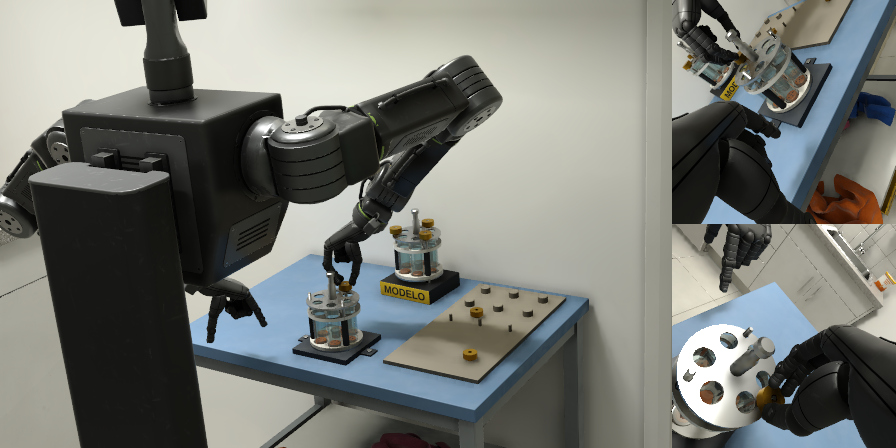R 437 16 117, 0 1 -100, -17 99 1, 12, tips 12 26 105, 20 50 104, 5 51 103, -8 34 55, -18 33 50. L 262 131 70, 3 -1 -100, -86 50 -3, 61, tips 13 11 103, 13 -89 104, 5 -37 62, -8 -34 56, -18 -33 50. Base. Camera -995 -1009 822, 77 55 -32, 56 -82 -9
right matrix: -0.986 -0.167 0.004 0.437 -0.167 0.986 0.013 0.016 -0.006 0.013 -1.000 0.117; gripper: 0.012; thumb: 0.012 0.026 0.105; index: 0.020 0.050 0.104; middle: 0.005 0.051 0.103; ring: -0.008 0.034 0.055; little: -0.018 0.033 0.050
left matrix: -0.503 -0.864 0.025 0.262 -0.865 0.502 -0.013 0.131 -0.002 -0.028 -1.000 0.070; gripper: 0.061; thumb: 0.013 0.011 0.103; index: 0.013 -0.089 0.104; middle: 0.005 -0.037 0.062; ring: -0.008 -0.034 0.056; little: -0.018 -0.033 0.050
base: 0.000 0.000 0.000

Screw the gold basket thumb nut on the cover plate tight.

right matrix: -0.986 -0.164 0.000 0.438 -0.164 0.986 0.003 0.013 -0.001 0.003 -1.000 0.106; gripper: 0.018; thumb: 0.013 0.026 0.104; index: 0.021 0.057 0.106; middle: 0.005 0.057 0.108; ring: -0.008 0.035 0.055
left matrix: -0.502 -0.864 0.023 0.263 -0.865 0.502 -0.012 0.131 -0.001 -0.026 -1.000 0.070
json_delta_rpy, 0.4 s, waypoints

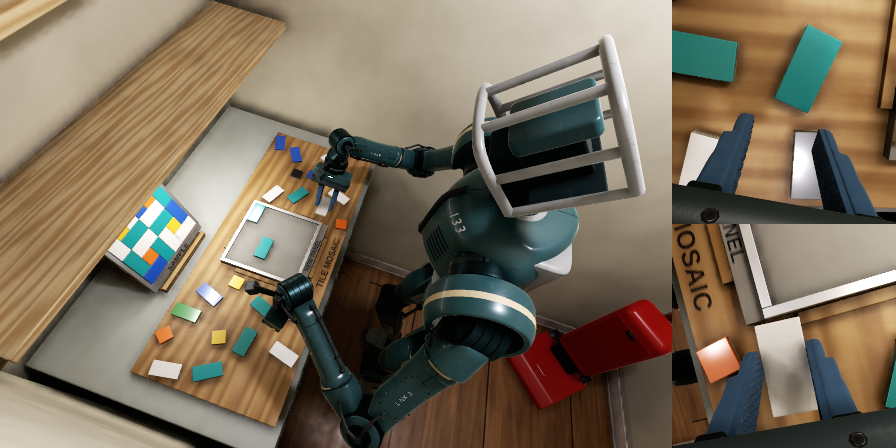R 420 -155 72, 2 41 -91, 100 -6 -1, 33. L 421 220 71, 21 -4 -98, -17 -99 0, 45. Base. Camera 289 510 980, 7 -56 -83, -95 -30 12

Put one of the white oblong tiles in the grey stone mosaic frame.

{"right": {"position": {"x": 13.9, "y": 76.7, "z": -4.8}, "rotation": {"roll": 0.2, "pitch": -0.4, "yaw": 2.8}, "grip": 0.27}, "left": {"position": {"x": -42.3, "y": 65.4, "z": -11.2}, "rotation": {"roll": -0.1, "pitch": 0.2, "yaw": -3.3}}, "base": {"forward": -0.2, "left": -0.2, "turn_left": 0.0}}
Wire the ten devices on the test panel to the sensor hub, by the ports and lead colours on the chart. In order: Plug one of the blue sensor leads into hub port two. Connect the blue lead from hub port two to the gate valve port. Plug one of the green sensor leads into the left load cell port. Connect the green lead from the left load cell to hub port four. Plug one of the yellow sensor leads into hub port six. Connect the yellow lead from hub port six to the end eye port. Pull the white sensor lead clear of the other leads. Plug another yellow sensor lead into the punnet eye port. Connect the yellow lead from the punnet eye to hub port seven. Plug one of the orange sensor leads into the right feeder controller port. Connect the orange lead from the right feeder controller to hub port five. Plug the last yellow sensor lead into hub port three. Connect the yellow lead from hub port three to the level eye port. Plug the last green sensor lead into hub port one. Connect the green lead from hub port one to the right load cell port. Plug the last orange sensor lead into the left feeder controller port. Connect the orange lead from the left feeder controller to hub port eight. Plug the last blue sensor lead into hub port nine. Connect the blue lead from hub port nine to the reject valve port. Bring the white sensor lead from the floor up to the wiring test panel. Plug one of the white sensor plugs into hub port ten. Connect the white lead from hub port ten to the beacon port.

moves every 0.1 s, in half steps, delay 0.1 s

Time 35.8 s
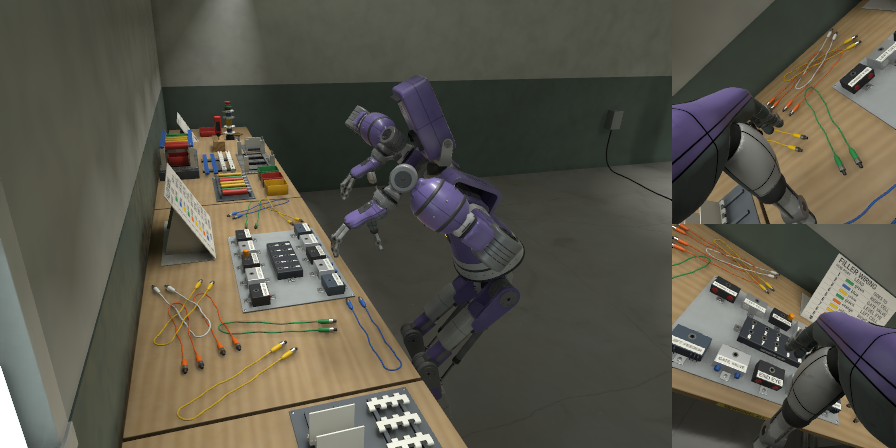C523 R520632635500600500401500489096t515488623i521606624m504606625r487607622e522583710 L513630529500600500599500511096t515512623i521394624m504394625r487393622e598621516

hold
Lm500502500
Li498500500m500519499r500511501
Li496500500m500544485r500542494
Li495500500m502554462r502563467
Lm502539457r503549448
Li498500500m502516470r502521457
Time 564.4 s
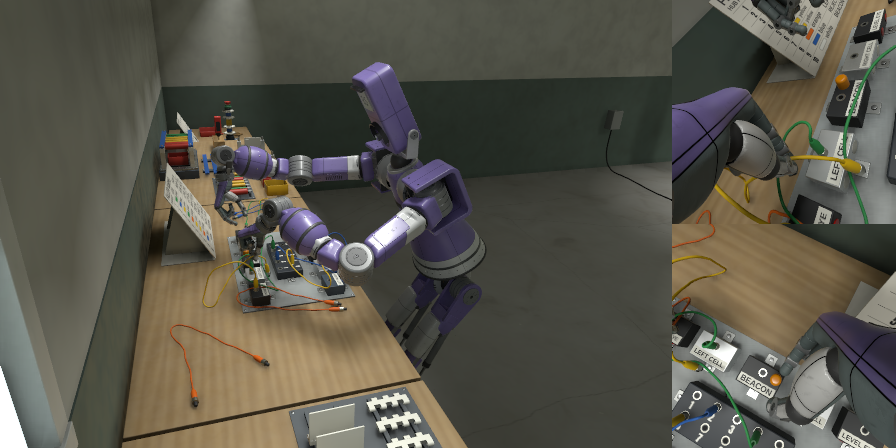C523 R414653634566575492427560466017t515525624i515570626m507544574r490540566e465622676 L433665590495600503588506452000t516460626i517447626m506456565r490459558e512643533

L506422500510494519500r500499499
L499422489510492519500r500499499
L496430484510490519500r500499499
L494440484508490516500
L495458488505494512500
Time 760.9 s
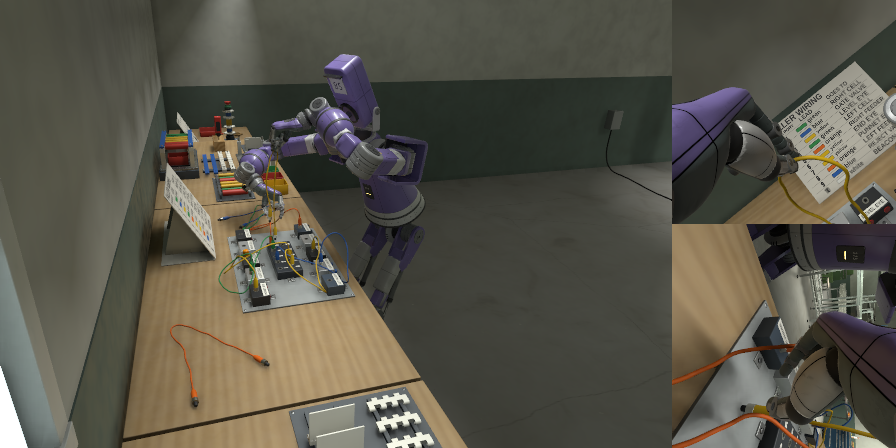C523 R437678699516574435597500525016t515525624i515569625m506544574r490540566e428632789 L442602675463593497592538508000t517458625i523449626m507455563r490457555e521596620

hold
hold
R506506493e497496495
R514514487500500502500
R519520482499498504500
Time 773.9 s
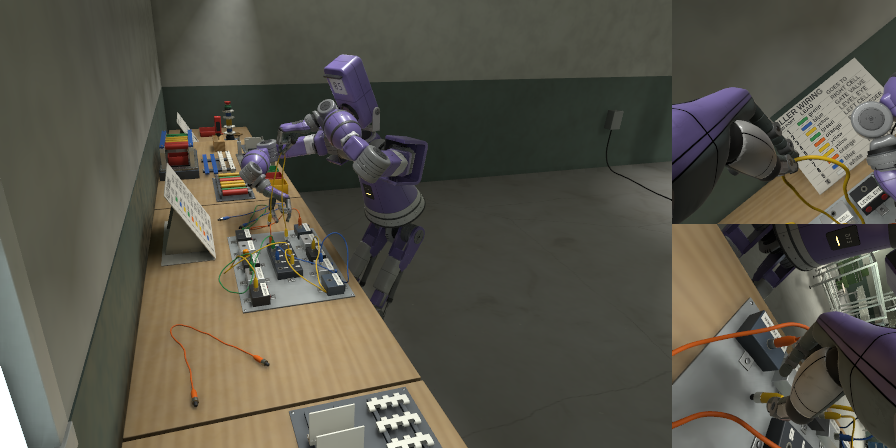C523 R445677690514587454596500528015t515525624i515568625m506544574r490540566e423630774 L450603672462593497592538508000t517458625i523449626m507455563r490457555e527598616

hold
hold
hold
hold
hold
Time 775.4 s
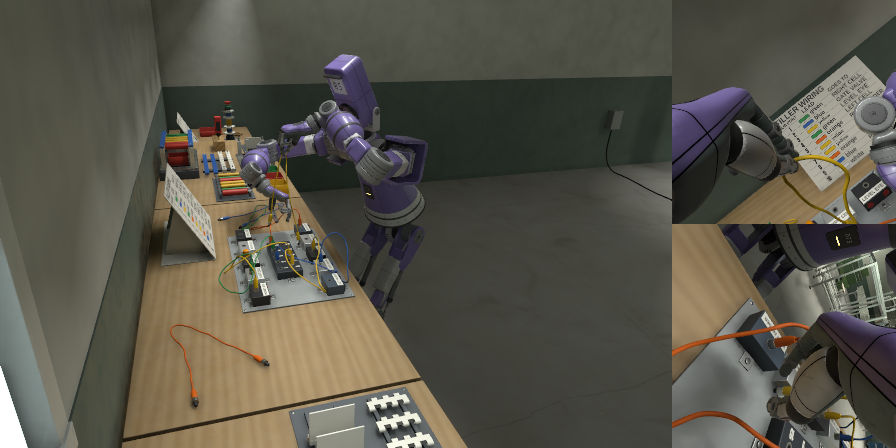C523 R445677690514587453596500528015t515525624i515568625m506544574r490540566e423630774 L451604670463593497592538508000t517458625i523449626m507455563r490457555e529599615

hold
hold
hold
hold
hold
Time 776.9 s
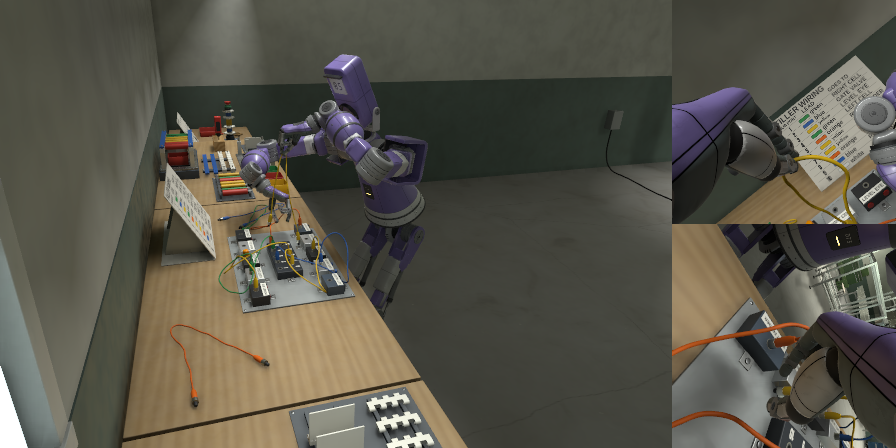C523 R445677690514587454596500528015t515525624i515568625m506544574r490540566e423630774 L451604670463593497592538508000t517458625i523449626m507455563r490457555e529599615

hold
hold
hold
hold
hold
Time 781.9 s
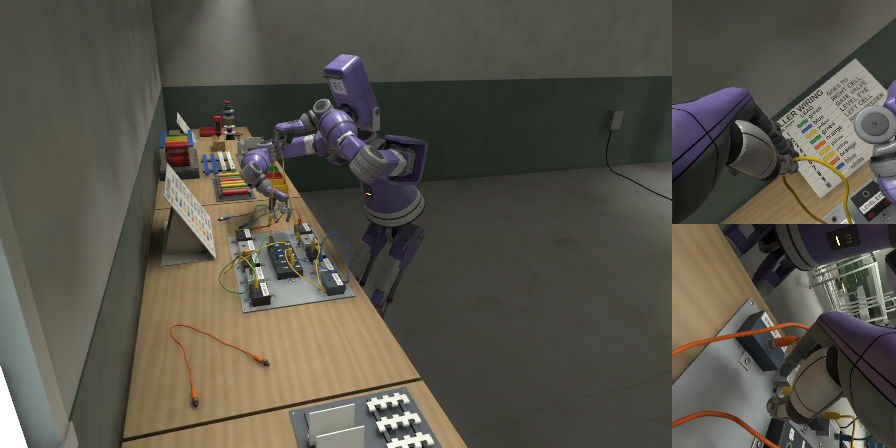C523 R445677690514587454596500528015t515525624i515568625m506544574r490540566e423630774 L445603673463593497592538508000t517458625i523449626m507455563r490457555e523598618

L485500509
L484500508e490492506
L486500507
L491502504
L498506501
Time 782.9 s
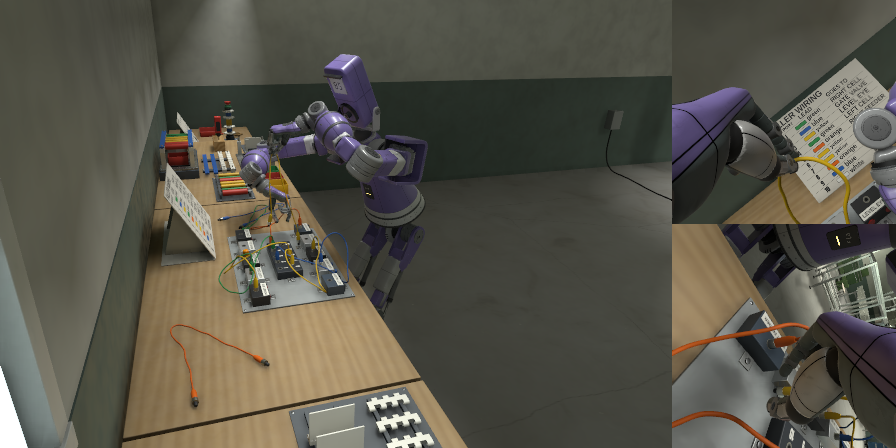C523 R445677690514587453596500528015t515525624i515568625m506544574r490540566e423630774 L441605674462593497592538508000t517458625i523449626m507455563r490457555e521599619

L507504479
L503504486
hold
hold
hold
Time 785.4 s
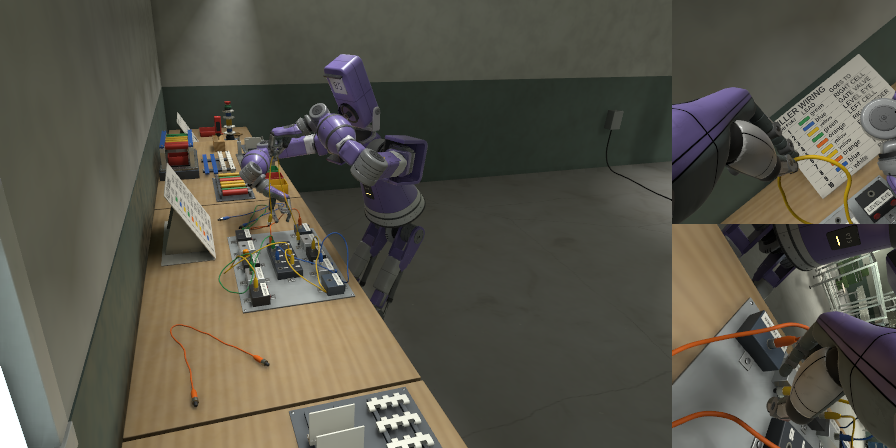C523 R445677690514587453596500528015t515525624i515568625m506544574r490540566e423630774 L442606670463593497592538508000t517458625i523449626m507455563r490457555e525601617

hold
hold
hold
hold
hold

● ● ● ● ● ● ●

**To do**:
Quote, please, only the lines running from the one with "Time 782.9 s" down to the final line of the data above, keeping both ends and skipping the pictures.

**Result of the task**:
Time 782.9 s
C523 R445677690514587453596500528015t515525624i515568625m506544574r490540566e423630774 L441605674462593497592538508000t517458625i523449626m507455563r490457555e521599619

L507504479
L503504486
hold
hold
hold
Time 785.4 s
C523 R445677690514587453596500528015t515525624i515568625m506544574r490540566e423630774 L442606670463593497592538508000t517458625i523449626m507455563r490457555e525601617

hold
hold
hold
hold
hold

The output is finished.